さっきまでとぼけた顔で甘えていたホットが、突然、人間の言葉を話し始めたのです。
「エモンさん、はじめまして。驚くなと言っても無理だとは思いますが……。見ての通り、わたしは人間の言葉を話すことができます。どうか今から言うことを落ち着いて聞いてください。いいですね?」
「えっ! う、うそだろ……。犬がしゃべった……」
  エモンはベンチから慌てて立ち上がって、ホットから逃げるように遠ざかりました。辺りを行ったりきたりしながら自分の頬をひっぱたいたり、つねったりもしてみました。明らかに動揺を露わにするエモンにホットは容赦なく話を進めます。
「私は、夢の世界にある“クリネ国”というところからあなたをお迎えに参りました」
「お迎えって? なんだよそれ……。いったいどういうことだよ」
「くわしい話は向こうに行ってからお話します。それでは、ひとまずこれを」
 ホットは冷静な面持ちで、いつの間にか手に握られていた、レンズがまんまるのサングラスをエモンに手渡しました。黙って受け取ったサングラスをエモンは丹念に調べましたが、手に持った感触はスーパーボールのような弾力を帯びていている以外はいたって普通のサングラスのようでした。
 サングラスをかける前に、もう一度、目を擦ってホットを見ました。
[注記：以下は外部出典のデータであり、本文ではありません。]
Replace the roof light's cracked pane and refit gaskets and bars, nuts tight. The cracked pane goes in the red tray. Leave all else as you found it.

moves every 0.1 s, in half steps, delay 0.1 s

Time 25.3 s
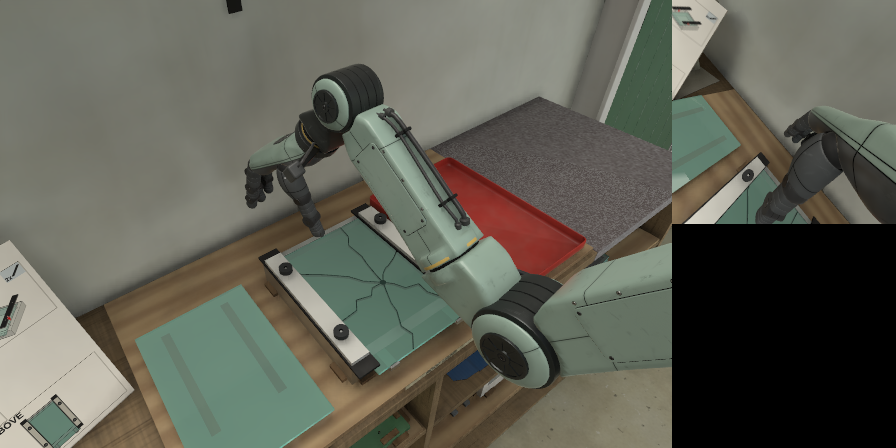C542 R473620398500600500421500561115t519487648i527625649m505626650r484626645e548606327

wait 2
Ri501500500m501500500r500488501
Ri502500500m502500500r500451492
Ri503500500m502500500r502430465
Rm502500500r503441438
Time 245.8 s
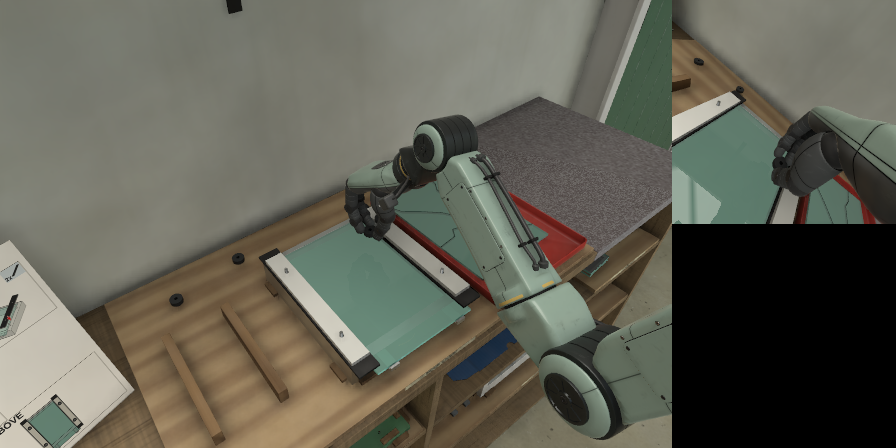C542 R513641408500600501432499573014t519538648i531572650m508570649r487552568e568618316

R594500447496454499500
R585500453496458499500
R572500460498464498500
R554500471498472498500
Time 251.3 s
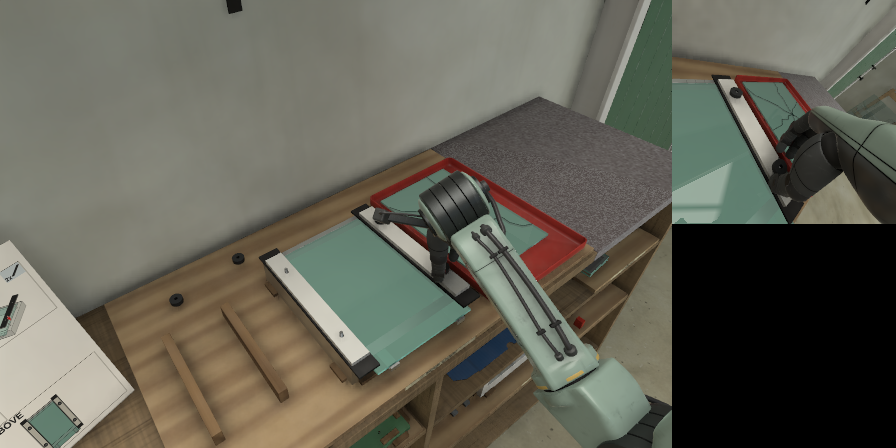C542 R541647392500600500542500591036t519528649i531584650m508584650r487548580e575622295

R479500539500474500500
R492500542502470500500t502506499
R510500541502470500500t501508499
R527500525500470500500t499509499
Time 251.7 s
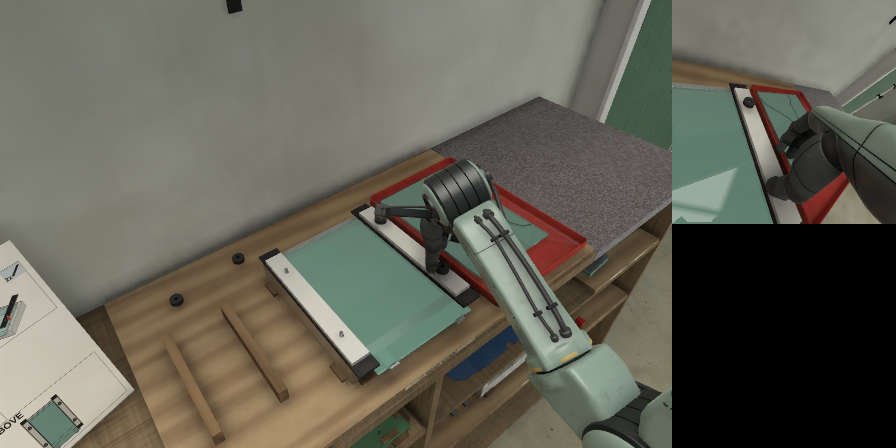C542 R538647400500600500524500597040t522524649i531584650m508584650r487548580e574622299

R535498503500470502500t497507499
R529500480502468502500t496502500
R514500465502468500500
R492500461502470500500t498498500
視界には、ちょこっと座ってつぶらな瞳をパチクリとさせている子犬の姿がたしかに映り、どうやら夢ではないようです。
 エモンは最初に一番気になったことを突然思い出したかのようにホットに問いかけました。
「あの……、それより君はどうして、ぼくを迎えにきたの?」
 ホットはすぐさま答えました。
「この星を救うものとして、あなたが選ばれたのです。地球の未来と言ったほうが適切かもしれませんが……」
「地球を救うため? ぼくが選ばれた? いきなり何の話だよ! 何がどうなってそうなったのかをぼくはきいてるんだよ!」
 エモンは興奮して声を張り上げました。
「まぁ、まぁまぁ、落ち着いてください。それは後ほどお話しするとして、ひとまずそのサングラスをかけてみてください」
 少し強い口調で言われたエモンはホットを一瞥してから、恐る恐るサングラスを耳にかけてみました。その瞬間、耳元で鋭い機械音が響き渡り、脳を刺激するように振動が身体全体へと伝わっていきます。脳天からつま先に一気にしびれるような感覚が走り、数秒後、振動と音が止むと同時にエモンの顔のサイズにぴったりとフィットしました。そして、気がつけば目の前に座っていたホットの姿が消えています。
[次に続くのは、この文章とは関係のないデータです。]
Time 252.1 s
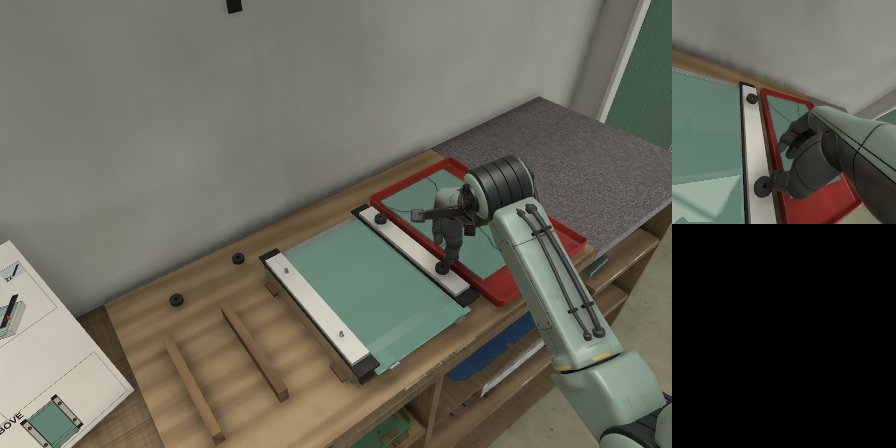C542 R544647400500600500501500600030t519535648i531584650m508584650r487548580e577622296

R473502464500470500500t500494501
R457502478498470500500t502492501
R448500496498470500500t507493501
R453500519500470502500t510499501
 背後に何かの気配を感じてエモンが勢い良く振り返ると、真後ろに夢の中で見たおちゃらけたピエロがぼーっと突っ立っていました。
 にんまり笑ってピエロは軽くお辞儀をしました。月の光と青白い街灯の光とが、薄暗い公園で不気味に笑うピエロを照らしています。その姿に怯えてエモンは思わず腰を抜かしてしまいました。
 そして、エモンが声を震わせてたずねました。
「お、おい……。どど、どうして君がここにいるんだ?」
「いえ、わたしは先ほどあなたにお名前をつけていただいたホットです。あらためまして、どうも」
 突然の出来事の連続でエモンは一体何が起こったのかますますわからなくなりました。
「おい、どうなってるんだよ……」
「嘘だと思うなら、ためしにサングラスを外してみてください」
 そう言われたエモンは素直にサングラスを取りました。つける時の刺激とは対照的に、いとも簡単に顔からはずれました。そこには、さっきの愛くるしい瞳の子犬の姿があったのです。
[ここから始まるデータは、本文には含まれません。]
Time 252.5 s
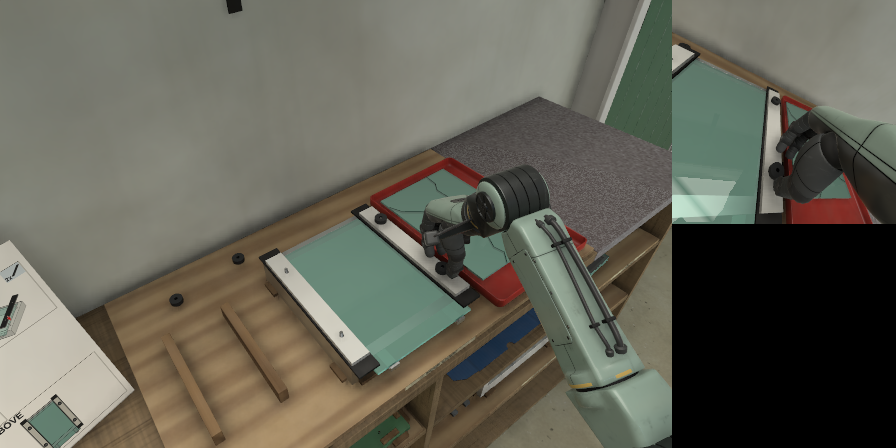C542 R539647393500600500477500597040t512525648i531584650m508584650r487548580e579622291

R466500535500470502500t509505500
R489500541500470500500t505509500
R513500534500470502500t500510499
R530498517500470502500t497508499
「お分かりいただけましたか? そのサングラスをかけると、地球という星の者ではない外の世界の生きものの姿を見ることができるのです。つまり、わたしもこの子犬に化けてここへきたということです」
 エモンは言い返す言葉が見当たらないまま――

――「ゆうじ、風邪ひくからおきなさい。ほら、ゆうじ」
 耳にかすかに声が届いた。そのあと、肌寒い風が首筋をなめて悠二は目が覚めた。すでに部屋は薄暗い。どうやら、本を読んでいる途中で眠ってしまったようだ。夢か現か、意識がおぼつかないまま、タエの声が再び耳に届く。
「わたしも、ここが心地いいもんで寝てしもうてたわ。茶漬け、ばあちゃんのぶんまで作ってくれとったんやね。ありがとね、ゆうじ」
 悠二は頭を掻きながら、にっこり笑って頷いた。